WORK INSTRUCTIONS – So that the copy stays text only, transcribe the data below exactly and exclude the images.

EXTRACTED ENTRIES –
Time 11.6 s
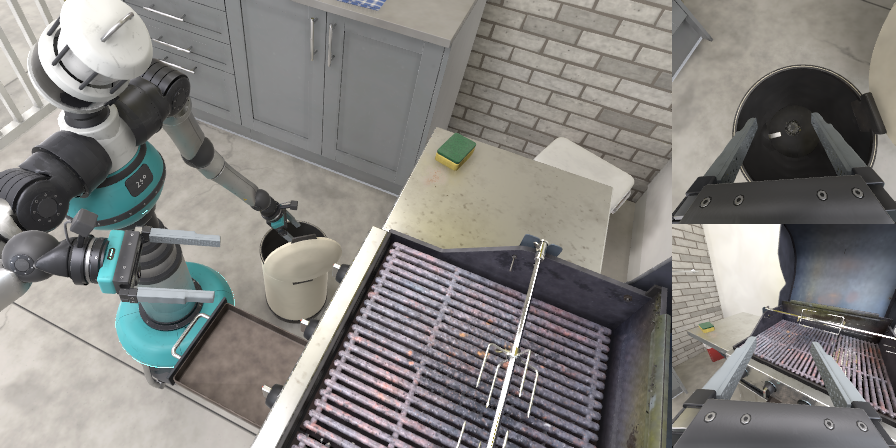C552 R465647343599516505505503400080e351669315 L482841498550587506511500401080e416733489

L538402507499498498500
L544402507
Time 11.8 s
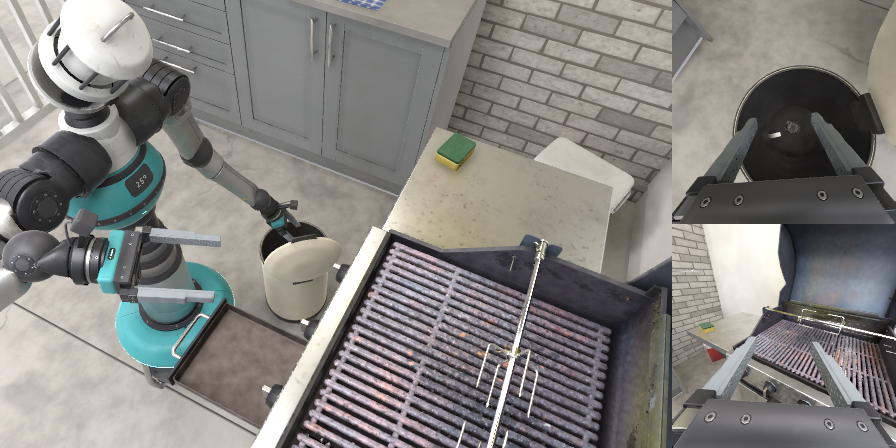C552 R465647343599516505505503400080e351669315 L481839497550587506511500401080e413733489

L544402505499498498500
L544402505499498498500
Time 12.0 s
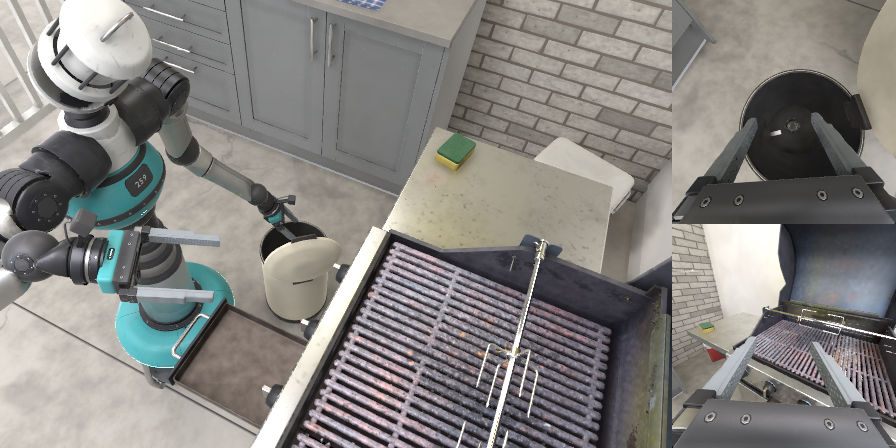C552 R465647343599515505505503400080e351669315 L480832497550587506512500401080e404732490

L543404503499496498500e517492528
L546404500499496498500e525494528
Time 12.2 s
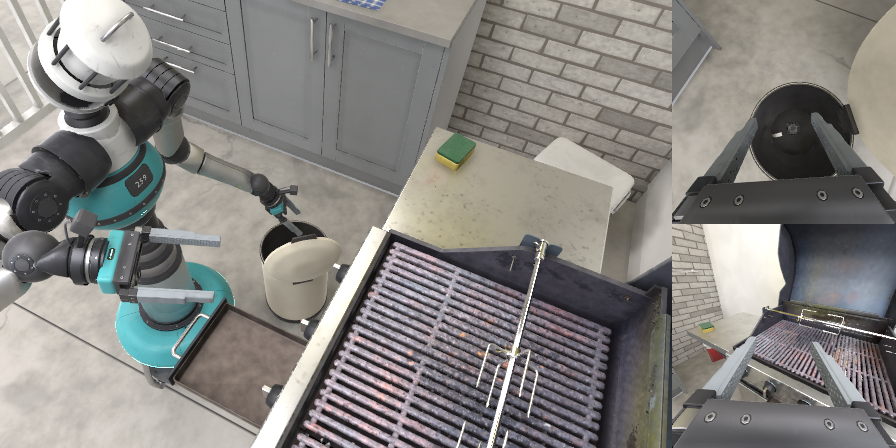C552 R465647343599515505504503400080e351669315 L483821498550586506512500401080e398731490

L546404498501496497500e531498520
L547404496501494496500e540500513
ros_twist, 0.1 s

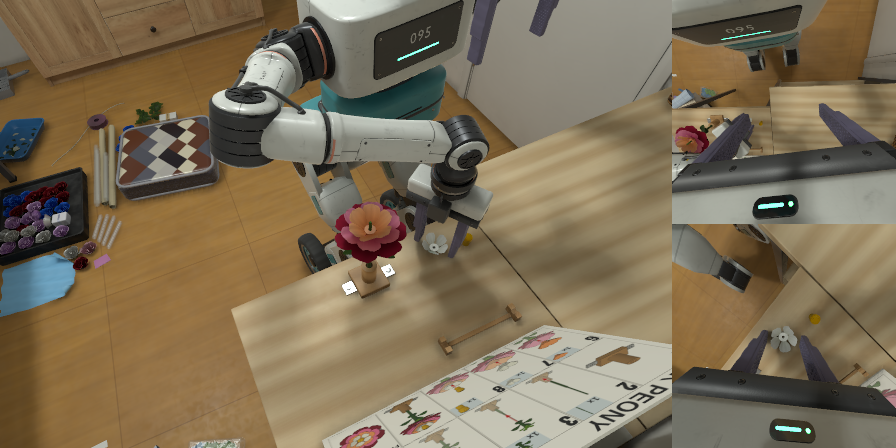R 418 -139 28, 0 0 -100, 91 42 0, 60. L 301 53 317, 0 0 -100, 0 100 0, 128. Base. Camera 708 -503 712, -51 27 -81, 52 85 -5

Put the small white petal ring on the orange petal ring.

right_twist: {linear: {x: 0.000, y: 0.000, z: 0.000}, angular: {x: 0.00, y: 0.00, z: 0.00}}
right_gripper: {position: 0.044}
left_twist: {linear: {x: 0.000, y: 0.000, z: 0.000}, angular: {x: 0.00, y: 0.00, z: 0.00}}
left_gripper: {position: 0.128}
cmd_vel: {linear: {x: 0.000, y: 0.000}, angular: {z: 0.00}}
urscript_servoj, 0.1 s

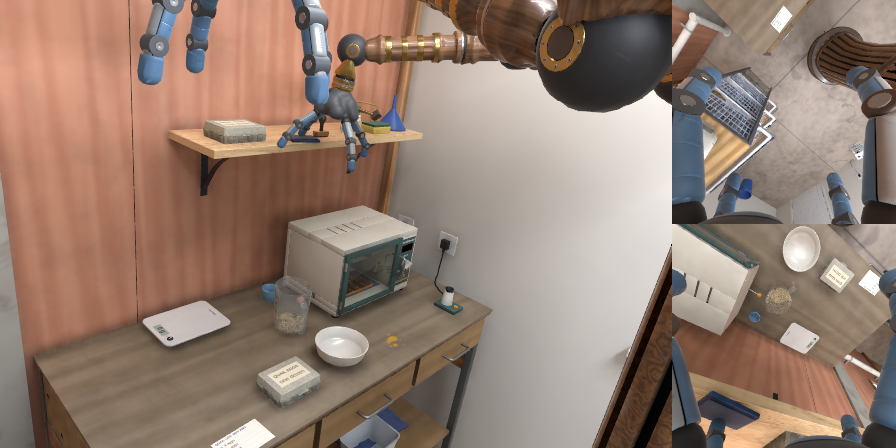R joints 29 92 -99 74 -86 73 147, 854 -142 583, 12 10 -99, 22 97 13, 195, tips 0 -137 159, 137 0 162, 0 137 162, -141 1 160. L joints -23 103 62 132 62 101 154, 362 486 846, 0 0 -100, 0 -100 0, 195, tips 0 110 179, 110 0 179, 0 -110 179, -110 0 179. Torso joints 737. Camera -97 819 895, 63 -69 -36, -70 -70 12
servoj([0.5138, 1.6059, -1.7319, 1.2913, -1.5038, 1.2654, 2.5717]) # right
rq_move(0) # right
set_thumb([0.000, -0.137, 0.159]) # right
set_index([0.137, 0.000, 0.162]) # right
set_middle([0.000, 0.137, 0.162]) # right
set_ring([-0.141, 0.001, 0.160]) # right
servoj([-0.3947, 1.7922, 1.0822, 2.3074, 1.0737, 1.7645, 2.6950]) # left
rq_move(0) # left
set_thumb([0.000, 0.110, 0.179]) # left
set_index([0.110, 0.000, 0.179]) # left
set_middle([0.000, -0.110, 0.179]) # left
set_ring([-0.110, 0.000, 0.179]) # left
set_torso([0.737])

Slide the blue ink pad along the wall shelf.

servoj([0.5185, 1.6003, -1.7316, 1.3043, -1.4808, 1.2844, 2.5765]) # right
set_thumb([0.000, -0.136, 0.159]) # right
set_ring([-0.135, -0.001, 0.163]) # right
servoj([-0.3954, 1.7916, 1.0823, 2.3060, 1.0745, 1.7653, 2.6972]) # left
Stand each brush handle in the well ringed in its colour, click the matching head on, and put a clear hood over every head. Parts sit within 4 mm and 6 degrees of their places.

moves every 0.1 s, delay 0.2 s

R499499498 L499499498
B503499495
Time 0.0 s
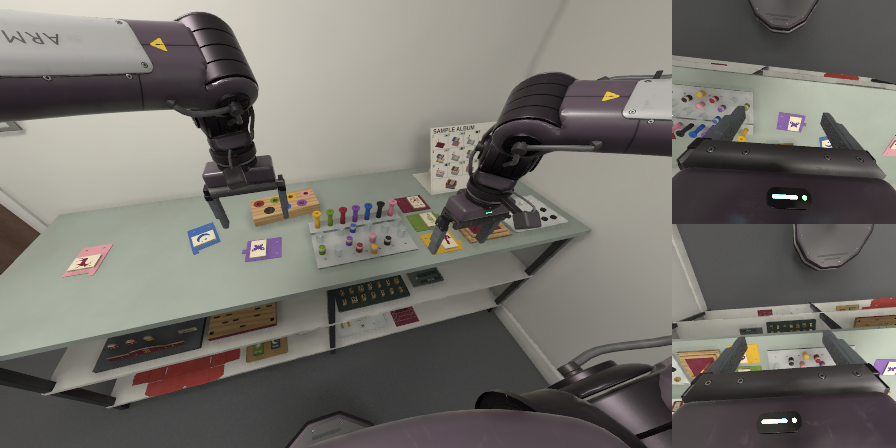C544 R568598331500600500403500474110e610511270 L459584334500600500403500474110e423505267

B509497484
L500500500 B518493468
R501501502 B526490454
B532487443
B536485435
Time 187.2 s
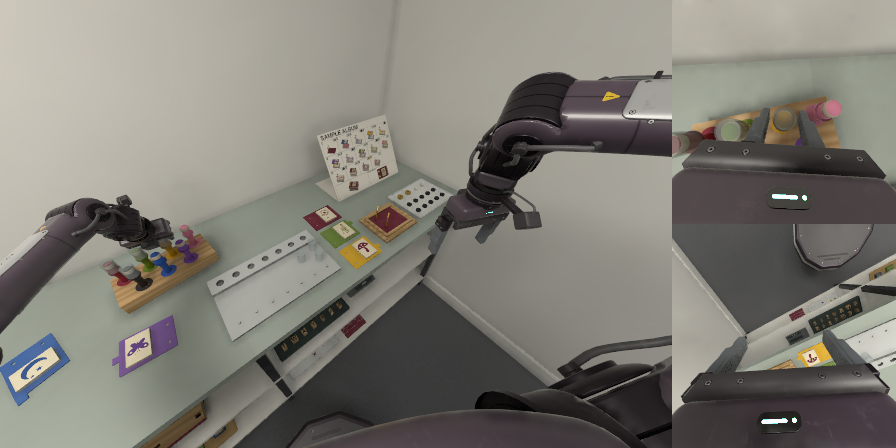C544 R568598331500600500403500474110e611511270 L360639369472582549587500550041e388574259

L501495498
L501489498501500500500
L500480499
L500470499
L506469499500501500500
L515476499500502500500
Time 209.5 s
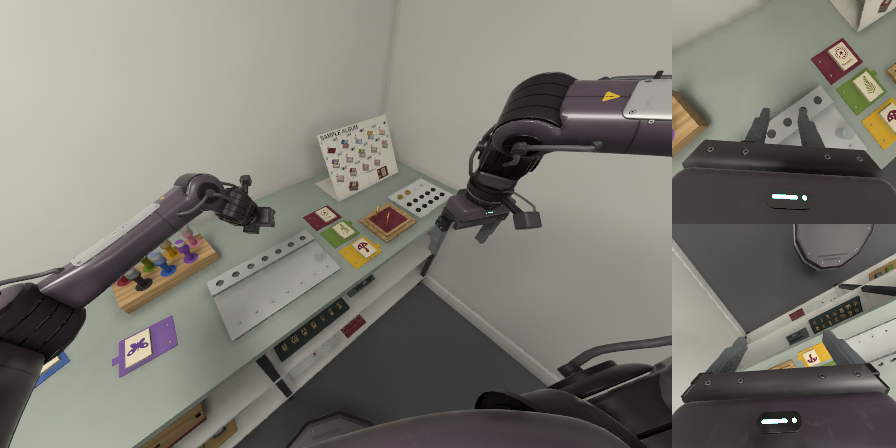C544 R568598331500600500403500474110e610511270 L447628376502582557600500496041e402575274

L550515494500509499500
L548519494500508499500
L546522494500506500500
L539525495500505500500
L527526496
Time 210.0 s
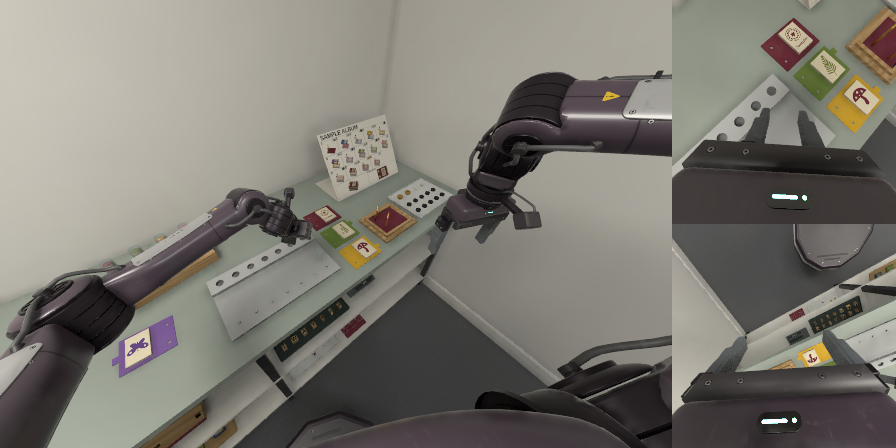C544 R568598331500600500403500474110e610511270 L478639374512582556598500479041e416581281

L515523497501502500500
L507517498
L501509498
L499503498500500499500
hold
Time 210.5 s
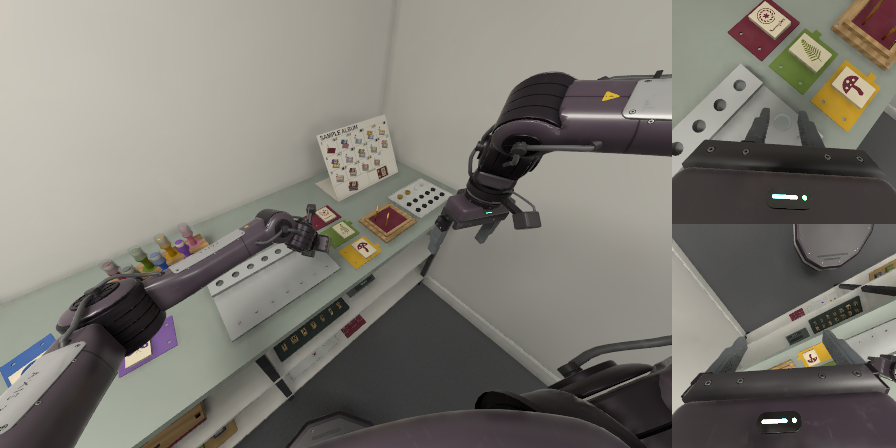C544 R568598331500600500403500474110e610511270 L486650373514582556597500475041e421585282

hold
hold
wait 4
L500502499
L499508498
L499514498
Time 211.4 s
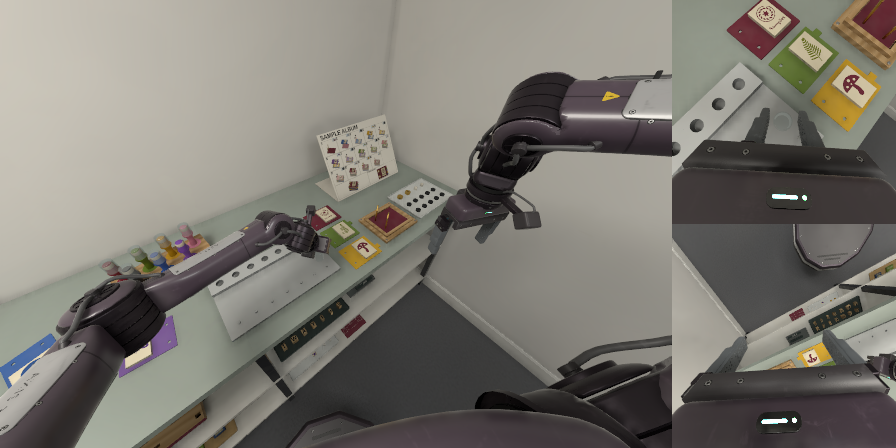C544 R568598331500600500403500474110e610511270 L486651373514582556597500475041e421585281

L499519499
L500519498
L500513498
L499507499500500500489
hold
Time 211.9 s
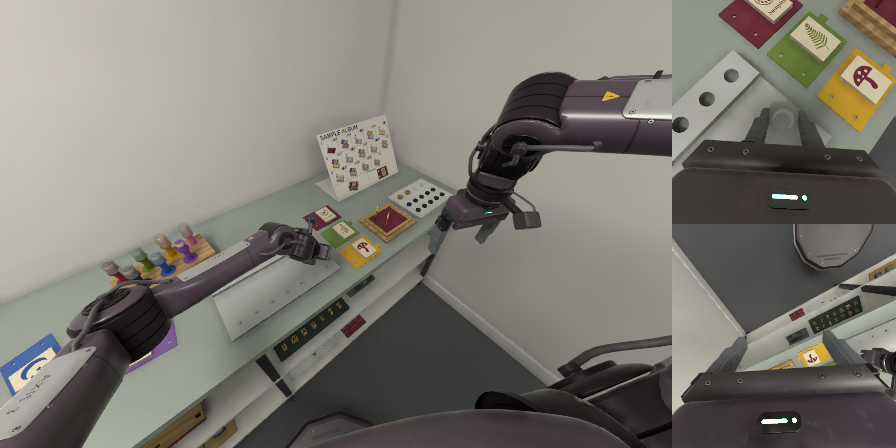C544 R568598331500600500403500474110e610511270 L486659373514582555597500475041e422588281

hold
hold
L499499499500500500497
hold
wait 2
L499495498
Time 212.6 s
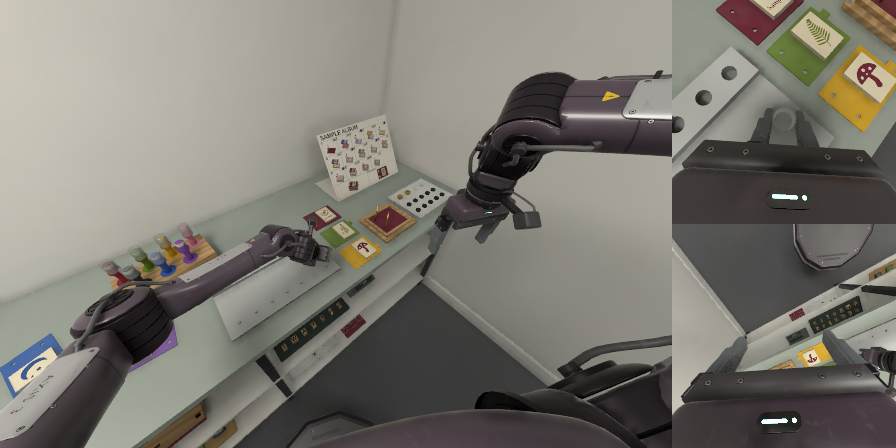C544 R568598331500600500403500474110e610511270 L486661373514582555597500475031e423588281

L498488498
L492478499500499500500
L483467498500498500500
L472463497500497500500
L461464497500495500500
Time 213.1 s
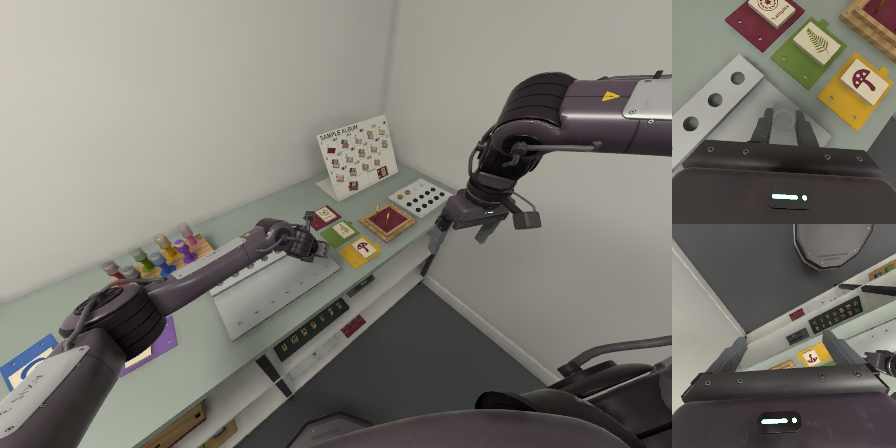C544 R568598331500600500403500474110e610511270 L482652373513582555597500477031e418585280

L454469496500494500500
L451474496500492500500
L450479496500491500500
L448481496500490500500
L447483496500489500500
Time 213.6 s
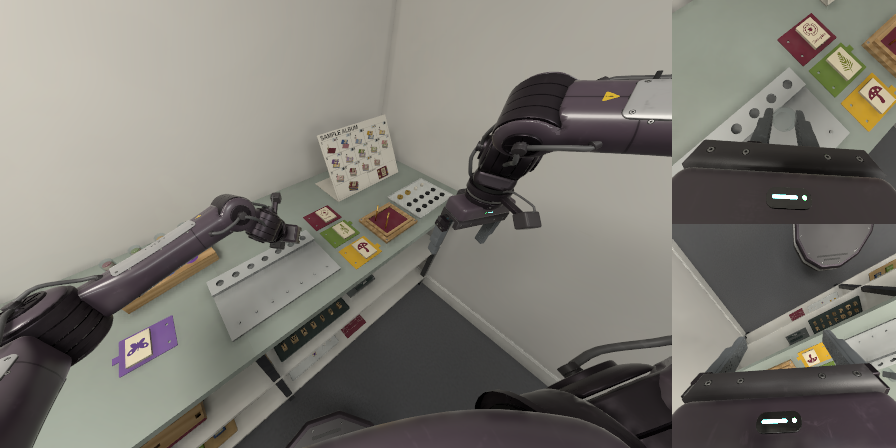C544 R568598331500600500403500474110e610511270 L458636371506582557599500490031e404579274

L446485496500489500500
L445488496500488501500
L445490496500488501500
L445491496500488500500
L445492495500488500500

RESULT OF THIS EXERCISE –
Time 11.6 s
C552 R465647343599516505505503400080e351669315 L482841498550587506511500401080e416733489

L538402507499498498500
L544402507
Time 11.8 s
C552 R465647343599516505505503400080e351669315 L481839497550587506511500401080e413733489

L544402505499498498500
L544402505499498498500
Time 12.0 s
C552 R465647343599515505505503400080e351669315 L480832497550587506512500401080e404732490

L543404503499496498500e517492528
L546404500499496498500e525494528
Time 12.2 s
C552 R465647343599515505504503400080e351669315 L483821498550586506512500401080e398731490

L546404498501496497500e531498520
L547404496501494496500e540500513
ros_twist, 0.1 s

R 418 -139 28, 0 0 -100, 91 42 0, 60. L 301 53 317, 0 0 -100, 0 100 0, 128. Base. Camera 708 -503 712, -51 27 -81, 52 85 -5

Put the small white petal ring on the orange petal ring.

right_twist: {linear: {x: 0.000, y: 0.000, z: 0.000}, angular: {x: 0.00, y: 0.00, z: 0.00}}
right_gripper: {position: 0.044}
left_twist: {linear: {x: 0.000, y: 0.000, z: 0.000}, angular: {x: 0.00, y: 0.00, z: 0.00}}
left_gripper: {position: 0.128}
cmd_vel: {linear: {x: 0.000, y: 0.000}, angular: {z: 0.00}}
urscript_servoj, 0.1 s

R joints 29 92 -99 74 -86 73 147, 854 -142 583, 12 10 -99, 22 97 13, 195, tips 0 -137 159, 137 0 162, 0 137 162, -141 1 160. L joints -23 103 62 132 62 101 154, 362 486 846, 0 0 -100, 0 -100 0, 195, tips 0 110 179, 110 0 179, 0 -110 179, -110 0 179. Torso joints 737. Camera -97 819 895, 63 -69 -36, -70 -70 12
servoj([0.5138, 1.6059, -1.7319, 1.2913, -1.5038, 1.2654, 2.5717]) # right
rq_move(0) # right
set_thumb([0.000, -0.137, 0.159]) # right
set_index([0.137, 0.000, 0.162]) # right
set_middle([0.000, 0.137, 0.162]) # right
set_ring([-0.141, 0.001, 0.160]) # right
servoj([-0.3947, 1.7922, 1.0822, 2.3074, 1.0737, 1.7645, 2.6950]) # left
rq_move(0) # left
set_thumb([0.000, 0.110, 0.179]) # left
set_index([0.110, 0.000, 0.179]) # left
set_middle([0.000, -0.110, 0.179]) # left
set_ring([-0.110, 0.000, 0.179]) # left
set_torso([0.737])

Slide the blue ink pad along the wall shelf.

servoj([0.5185, 1.6003, -1.7316, 1.3043, -1.4808, 1.2844, 2.5765]) # right
set_thumb([0.000, -0.136, 0.159]) # right
set_ring([-0.135, -0.001, 0.163]) # right
servoj([-0.3954, 1.7916, 1.0823, 2.3060, 1.0745, 1.7653, 2.6972]) # left
Stand each brush handle in the well ringed in its colour, click the matching head on, and put a clear hood over every head. Parts sit within 4 mm and 6 degrees of their places.

moves every 0.1 s, delay 0.2 s

R499499498 L499499498
B503499495
Time 0.0 s
C544 R568598331500600500403500474110e610511270 L459584334500600500403500474110e423505267

B509497484
L500500500 B518493468
R501501502 B526490454
B532487443
B536485435
Time 187.2 s
C544 R568598331500600500403500474110e611511270 L360639369472582549587500550041e388574259

L501495498
L501489498501500500500
L500480499
L500470499
L506469499500501500500
L515476499500502500500
Time 209.5 s
C544 R568598331500600500403500474110e610511270 L447628376502582557600500496041e402575274

L550515494500509499500
L548519494500508499500
L546522494500506500500
L539525495500505500500
L527526496
Time 210.0 s
C544 R568598331500600500403500474110e610511270 L478639374512582556598500479041e416581281

L515523497501502500500
L507517498
L501509498
L499503498500500499500
hold
Time 210.5 s
C544 R568598331500600500403500474110e610511270 L486650373514582556597500475041e421585282

hold
hold
wait 4
L500502499
L499508498
L499514498
Time 211.4 s
C544 R568598331500600500403500474110e610511270 L486651373514582556597500475041e421585281

L499519499
L500519498
L500513498
L499507499500500500489
hold
Time 211.9 s
C544 R568598331500600500403500474110e610511270 L486659373514582555597500475041e422588281

hold
hold
L499499499500500500497
hold
wait 2
L499495498
Time 212.6 s
C544 R568598331500600500403500474110e610511270 L486661373514582555597500475031e423588281

L498488498
L492478499500499500500
L483467498500498500500
L472463497500497500500
L461464497500495500500
Time 213.1 s
C544 R568598331500600500403500474110e610511270 L482652373513582555597500477031e418585280

L454469496500494500500
L451474496500492500500
L450479496500491500500
L448481496500490500500
L447483496500489500500
Time 213.6 s
C544 R568598331500600500403500474110e610511270 L458636371506582557599500490031e404579274

L446485496500489500500
L445488496500488501500
L445490496500488501500
L445491496500488500500
L445492495500488500500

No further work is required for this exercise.